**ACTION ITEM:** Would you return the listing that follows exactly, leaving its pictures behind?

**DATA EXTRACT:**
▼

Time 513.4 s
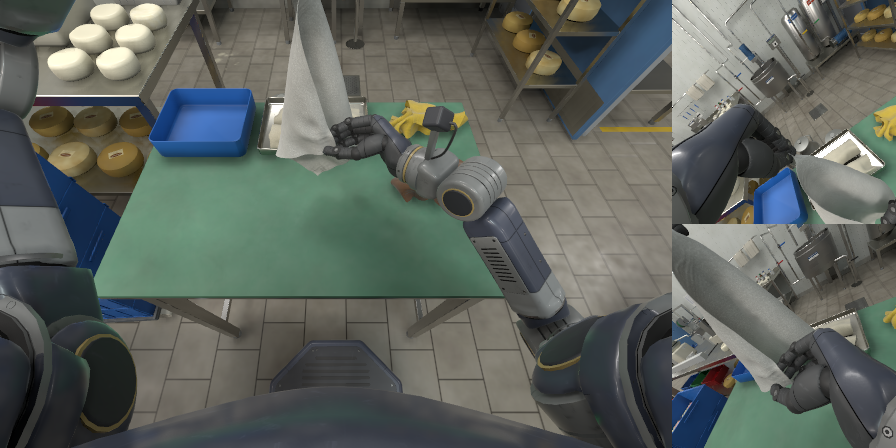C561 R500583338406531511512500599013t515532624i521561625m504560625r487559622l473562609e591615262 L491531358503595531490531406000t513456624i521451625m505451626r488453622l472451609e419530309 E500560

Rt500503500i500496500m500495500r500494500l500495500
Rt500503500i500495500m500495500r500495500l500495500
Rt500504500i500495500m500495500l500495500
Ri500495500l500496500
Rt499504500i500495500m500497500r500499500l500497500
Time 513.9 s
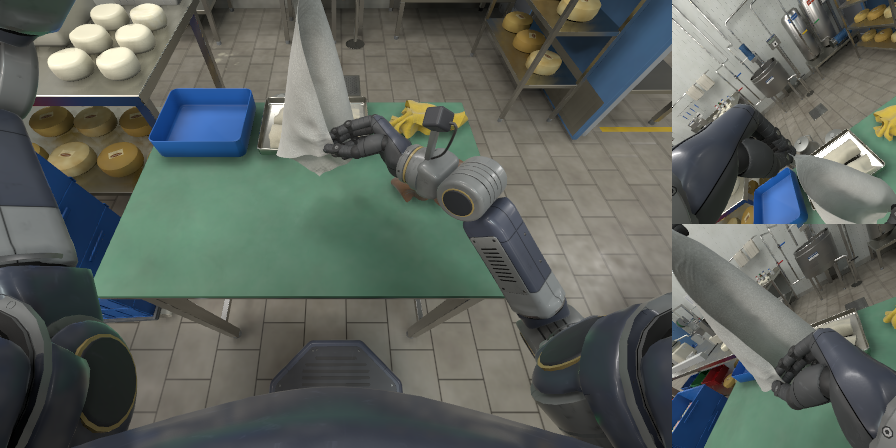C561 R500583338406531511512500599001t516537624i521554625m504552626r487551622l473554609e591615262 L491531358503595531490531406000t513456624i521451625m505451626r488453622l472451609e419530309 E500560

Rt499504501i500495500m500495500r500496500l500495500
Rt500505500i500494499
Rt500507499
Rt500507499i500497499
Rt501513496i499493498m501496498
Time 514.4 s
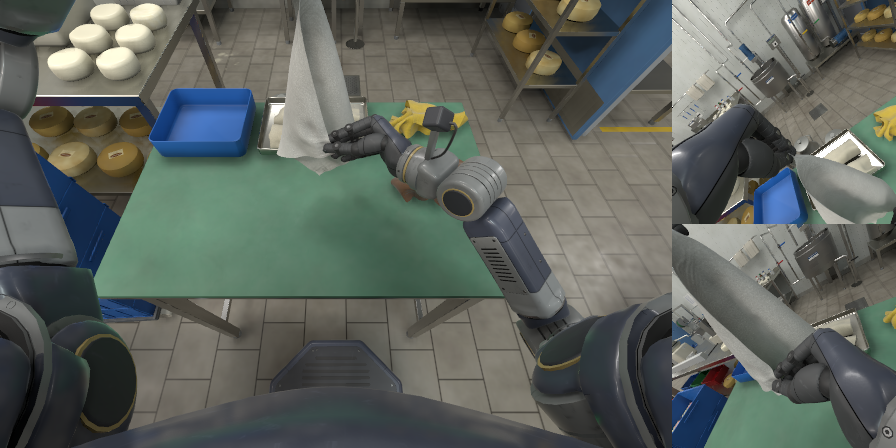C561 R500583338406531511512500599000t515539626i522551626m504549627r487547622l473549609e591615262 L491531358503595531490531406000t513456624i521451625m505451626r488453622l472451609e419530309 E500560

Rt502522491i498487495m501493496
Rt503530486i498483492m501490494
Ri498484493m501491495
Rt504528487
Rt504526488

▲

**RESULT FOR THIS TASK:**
Time 513.4 s
C561 R500583338406531511512500599013t515532624i521561625m504560625r487559622l473562609e591615262 L491531358503595531490531406000t513456624i521451625m505451626r488453622l472451609e419530309 E500560

Rt500503500i500496500m500495500r500494500l500495500
Rt500503500i500495500m500495500r500495500l500495500
Rt500504500i500495500m500495500l500495500
Ri500495500l500496500
Rt499504500i500495500m500497500r500499500l500497500
Time 513.9 s
C561 R500583338406531511512500599001t516537624i521554625m504552626r487551622l473554609e591615262 L491531358503595531490531406000t513456624i521451625m505451626r488453622l472451609e419530309 E500560

Rt499504501i500495500m500495500r500496500l500495500
Rt500505500i500494499
Rt500507499
Rt500507499i500497499
Rt501513496i499493498m501496498
Time 514.4 s
C561 R500583338406531511512500599000t515539626i522551626m504549627r487547622l473549609e591615262 L491531358503595531490531406000t513456624i521451625m505451626r488453622l472451609e419530309 E500560

Rt502522491i498487495m501493496
Rt503530486i498483492m501490494
Ri498484493m501491495
Rt504528487
Rt504526488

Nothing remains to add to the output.